When you compare it with previous Arkham titles, it immediately feels like a downgrade. Though I understand that the city is in ruins and humans have turned, having side stories, be it rescuing that 1% population of civilians while working with Lois Lane would’ve worked wonders.

An example of a typical mission in Suicide Squad Kill the Justice League

Instead, what we get is the same side quest of taking out installations over and over again. Riddler quests return, where you try to solve environmental riddles. They are a nice change of pace when the story starts to feel tiresome. But once that runs out, you are stuck in the same mission loop, so you can get some materials to upgrade your arsenal.

You also have the support team side-quest missions that improve their services to you. But again, they have no variety whatsoever. It’s saddening to think that such a great environment and overall premise were wasted on such a dull gameplay loop. The endgame content also doesn’t help with the problems.

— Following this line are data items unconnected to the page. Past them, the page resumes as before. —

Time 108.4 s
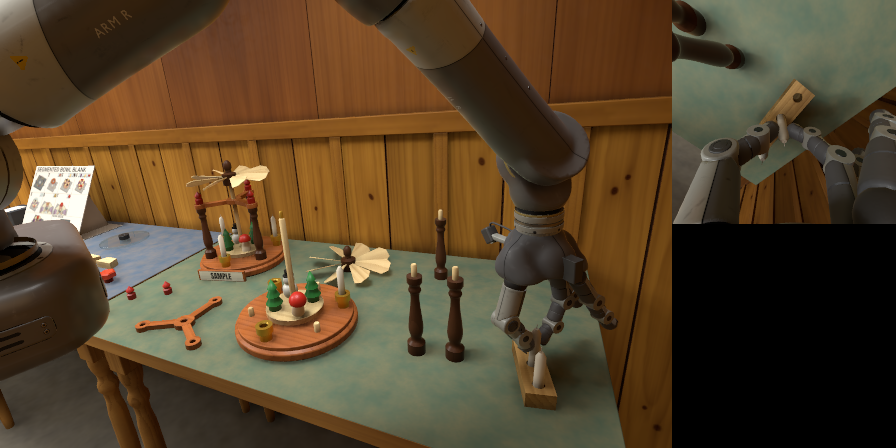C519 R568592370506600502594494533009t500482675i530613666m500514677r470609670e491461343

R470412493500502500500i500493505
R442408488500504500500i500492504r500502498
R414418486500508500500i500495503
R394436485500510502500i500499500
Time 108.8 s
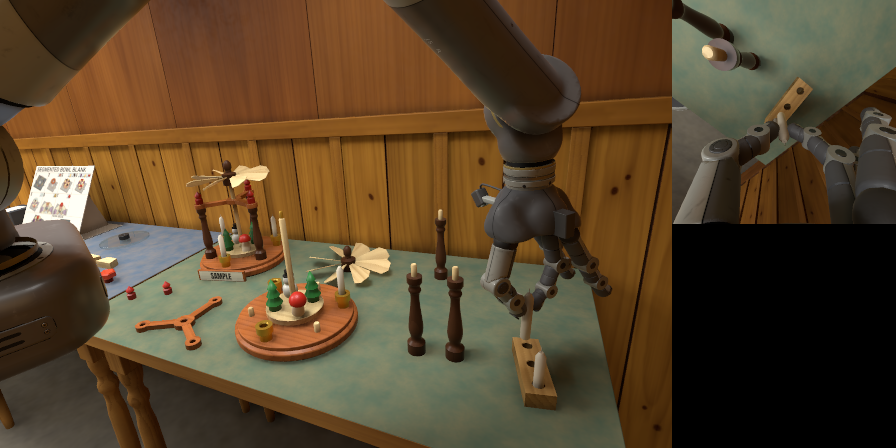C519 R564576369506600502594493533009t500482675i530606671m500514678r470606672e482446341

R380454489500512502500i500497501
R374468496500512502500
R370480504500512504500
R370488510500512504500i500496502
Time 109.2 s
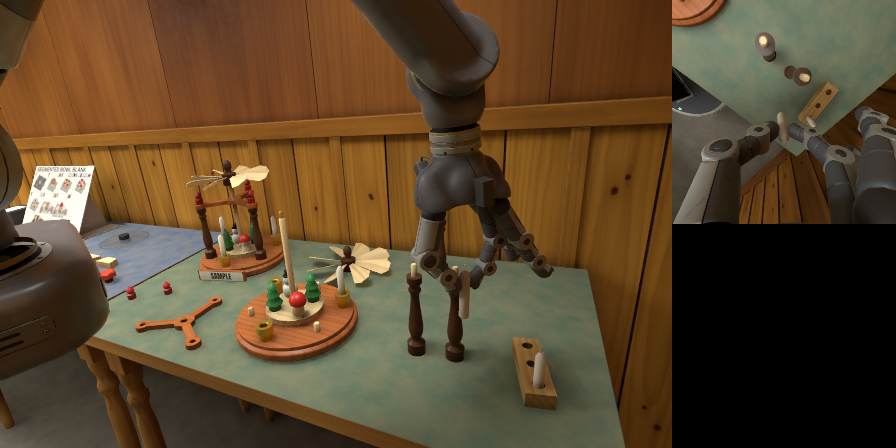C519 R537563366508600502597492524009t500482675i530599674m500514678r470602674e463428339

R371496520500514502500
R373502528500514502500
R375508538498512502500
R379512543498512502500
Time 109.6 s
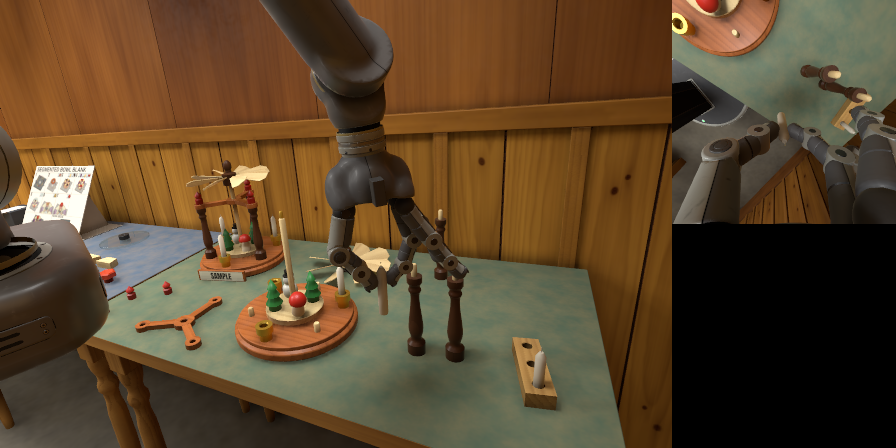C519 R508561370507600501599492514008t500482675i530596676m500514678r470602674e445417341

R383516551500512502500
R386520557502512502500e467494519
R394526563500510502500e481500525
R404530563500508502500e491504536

The problem here is that Suicide Squad: Kill the Justice League follows the template of a typical live-service game while costing a fortune. However, it does not try to reinvent the live-service formula at all. It does the same old things we’ve seen in similar titles, and after a while, you have nothing to enjoy.

Graphics and Performance

Now, we tested the game on our usual gaming setup used for most of our reviews, and here are the specifications of our gaming rig:

Test Setup: CPU: AMD Ryzen 5600
RAM: 8×2 DDR4 RAM @ 3600Mhz
SSD: WD SN570 500GB
Monitor: 1080p

For starters, let’s focus on the visuals of the game. This game arguably has one of the best character models I have seen in any recent video game. The last time I saw such impressive character models with a range of facial expressions was in Hideo Kojima’s Death Stranding (just can’t wait for Death Stranding 2). As such, everyone looks perfect, be it the Justice League, the Squad, or support cast.

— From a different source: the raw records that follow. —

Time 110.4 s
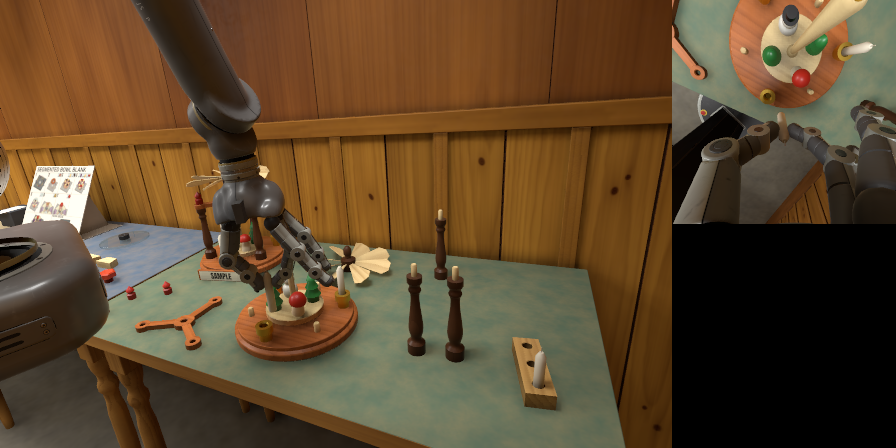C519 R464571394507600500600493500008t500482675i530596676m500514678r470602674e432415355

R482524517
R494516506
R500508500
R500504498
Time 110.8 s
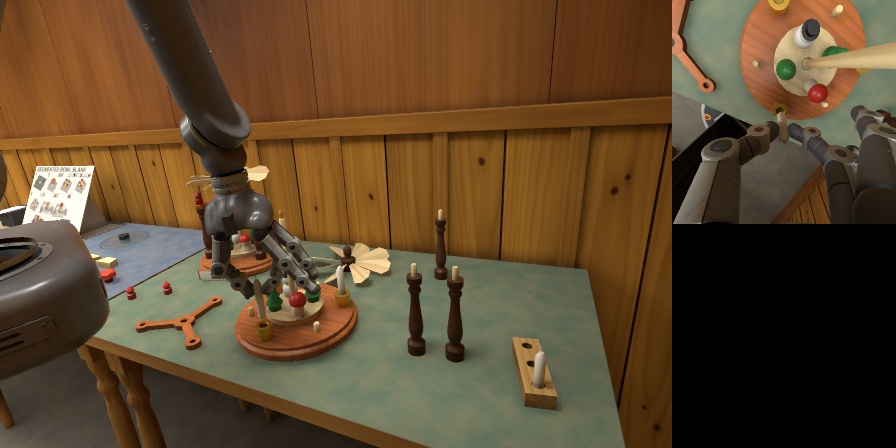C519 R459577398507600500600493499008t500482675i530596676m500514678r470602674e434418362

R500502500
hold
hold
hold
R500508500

Even Metropolis has that bright, upbeat European suburban feel to it. It is similar in scale to that of Gotham in Batman: Arkham Knight but somehow denser. So, here begins our woes with the game’s performance.

We tested the game in two different areas of the map. One that has enough housing but is emptier. The other is at a denser location. At the emptier location, we were easily hitting 75 FPS. When we moved to the denser area, the game consistently hovered between 56 to 70 frames.

During my playthrough, the game had around 28% CPU utilization and over 75% GPU utilization at all times. The number barely moved even when we used DLSS or DLAA. You will need a good GPU and CPU combo to run this game at consistent frame rates.

Suicide Squad: Kill the Justice – Should You Buy It?

I find myself in a weird situation with Suicide Squad: Kill the Justice League. The game has a good story, fun gunplay with traversal, and some decent skill-building. However, our efforts simply feel wasted when Metropolis lacks compelling activities, and the endgame feels repetitive as well as incomplete.

While I can still make my peace with killing Batman the way they did, there’s something about a mismatch of trying to make this game what it was supposed to be and what it is that gets me.

If Rocksteady Games focused on making this a single-player open-world action-adventure game, it could’ve been amazing. Unfortunately, the live service features and gameplay design are what stunt the game’s true potential. Ultimately, Kill the Justice League is a combination of two good features that don’t end up being great.

For now, we suggest picking Suicide Squad: Kill the Justice League during a sale. Or when the devs add some impressive content to the game. At its current price of $70, it’s a no-go from Beebom.

Pros and Cons
The Pros
Great cast of characters with a lot of soul
Character models look impressive
Gunplay and traversal are fun
The Cons
Moment-to-moment gameplay is stale
No compelling side missions
Endgame content is bland, leaving lot to be desired
Final Verdict
Suicide Squad: Kill the Justice League
Rocksteady's first game in over a decade is a serious case of trying to cash into the live-service phenomena, while barely scratching that surface or doing anything new with the genre. While Suicide Squad: Kill the Justice League does a great job with its story, cast of character, and traversal, everything falls apart when you realize how barebones everything else is in the game.